= Elia Ware =

(1911–1987) soldier and Torres Strait Islander activist

Elia Ware (8 December 1911 - 10 October 1987) was a Torres Strait Islander man who served in World War II as a part of the Torres Strait Light Infantry Battalion where, as a First Nations soldier, he received significantly less pay then non-First Nations soldiers.

This inequality, and the subsequent legal battle to receive back pay, continued into the later part of his life and helped lead to ongoing advocacy and activism for his people. This included advocating for the government to hold the 1967 Australian referendum and, when successful, campaigning for it.
== Early life ==
Ware was born on Moa Island in the Torres Strait and was one of six children of Alfred Aviu Pigin Ware and Gaiba Petrie. He was born at the community of Wag which had first been settled by his family, including Uruba Demag, in the early 1900s. He was a part of the Panai clan and his totem was dangal, the dugong, which guided much of his life.

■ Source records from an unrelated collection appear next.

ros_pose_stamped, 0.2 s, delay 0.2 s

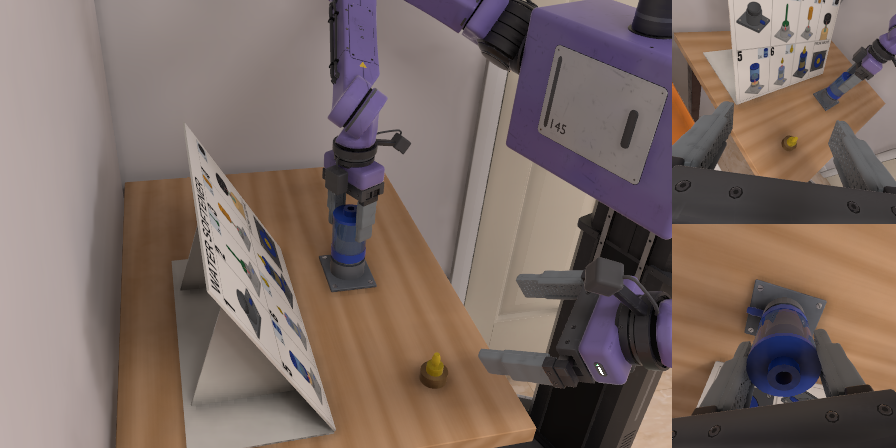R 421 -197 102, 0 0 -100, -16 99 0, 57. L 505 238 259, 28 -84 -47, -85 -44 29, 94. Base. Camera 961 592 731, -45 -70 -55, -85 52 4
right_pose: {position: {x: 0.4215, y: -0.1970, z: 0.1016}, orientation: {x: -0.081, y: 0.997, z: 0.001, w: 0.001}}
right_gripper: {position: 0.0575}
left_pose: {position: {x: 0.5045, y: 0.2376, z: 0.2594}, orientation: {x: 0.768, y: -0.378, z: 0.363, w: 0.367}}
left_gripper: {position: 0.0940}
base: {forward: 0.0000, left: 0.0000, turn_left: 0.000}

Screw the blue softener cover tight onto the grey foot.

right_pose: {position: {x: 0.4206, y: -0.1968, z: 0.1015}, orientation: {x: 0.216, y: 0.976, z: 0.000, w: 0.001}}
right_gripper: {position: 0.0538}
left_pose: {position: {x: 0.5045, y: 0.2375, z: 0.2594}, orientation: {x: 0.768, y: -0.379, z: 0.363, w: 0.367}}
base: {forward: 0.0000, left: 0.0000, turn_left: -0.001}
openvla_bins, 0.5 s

Little is known of Ware's early life but on 17 January 1936 he married Sorby Oth, also known as Mary, and they would have nine children together. Before their marriage Ware had a child Miseron Levi.

Throughout his early life Ware was employed as a seaman and labourer and one of the major jobs he undertook as a labourer was building roads on Waiben.

== World War II service ==
On 14 July 1941 Ware enlisted into the Army and was assigned to the Torres Strait Light Infantry Battalion where he served alongside primarily other Torres Strait Islander men to protect northern Australia from invasion.

As a First Nations man, Ware received only one-third of the pay of non-First Nations soldiers and, because of this, he and many of the men struck in December 1943. From their strike they were successful in having their wages increased to two-thirds of the 'standard' rate, however, this pay was given to the Chief Protector of Aboriginals and was then held in a trust account for them. This meant Ware, and the other men, did not have access to it and, any use of it, required permission to be given.

In November 1944 Ware was promoted to corporal and was then discharged on 7 September 1945. After his discharge Ware requested access to his pay from the government and it was not given which lead to a lengthy legal battle and campaigning. This issue was not resolved until 1982 when backpay was finally granted.

== Post war career and activism ==
In 1959 Ware and his family left the Torres Strait, seeking better opportunities and services, and settled in Cairns where they lived at Holloways Beach. Here Ware initially took work laying sewerage pipes but later worked in a number of other roles including farming, fishing and collecting scrap metal.

At Holloways Beach Ware was neighbors with Gladys O'Shane and they, alongside Joe McGinness, formed the Cairns Aboriginal and Torres Strait Islanders’ Advancement League in the 1960s. As a part of this League Ware represented them at the Federal Council for Aboriginal Advancement conference in April 1963 where he pushed to have Torres Strait Islander people to be recognised as a separate group; this was ratified in 1964.

In the 1960s Ware also met with various politicians and policy makers regarding his underpayment during his war service and, notably, met with the then Prime Minister Robert Menzies about this issue. Included in his complaint was that, as a Torres Strait Islander serviceman, he did not receive the same post-war benefits of other soldiers including access to war service homes. Ware also asked Menzies to call a referendum to eliminate the clauses preventing the Australian government from making laws for Aboriginal and Torres Strait Islander people. This meeting was the first of its kind and it resulted in the, ultimately successful, 1967 Australian referendum which Ware was actively involved in campaigning and fundraising for.

In 1970 Ware and his brother Bobby purchased the Coral Pearl, a prawn trawler, the fish for trochus (sea snail) in the reefs off the coast of Cairns.

== Return to the Torres Strait ==
In 1979 Ware returned to the Torres Strait, first to Waiben and then to Moa, where he continued to be politically involved. Ware wished to keep the islands free of government control and he opposed the Deed of Grant in Trust that was entered into with the Queensland government in 1985.

Ware died at Moa on 10 October 1987.

== Legacy ==
One of Ware's children is Rosie Ware, is a textile designer and printmaker, who has exhibited nationally and internationally. She has used her art to explore her fathers World War II service including in the creation of Torres Strait Light Infantry Battalion, a three paneled textile work which interweaves images of her family, military history and the Torres Strait more generally.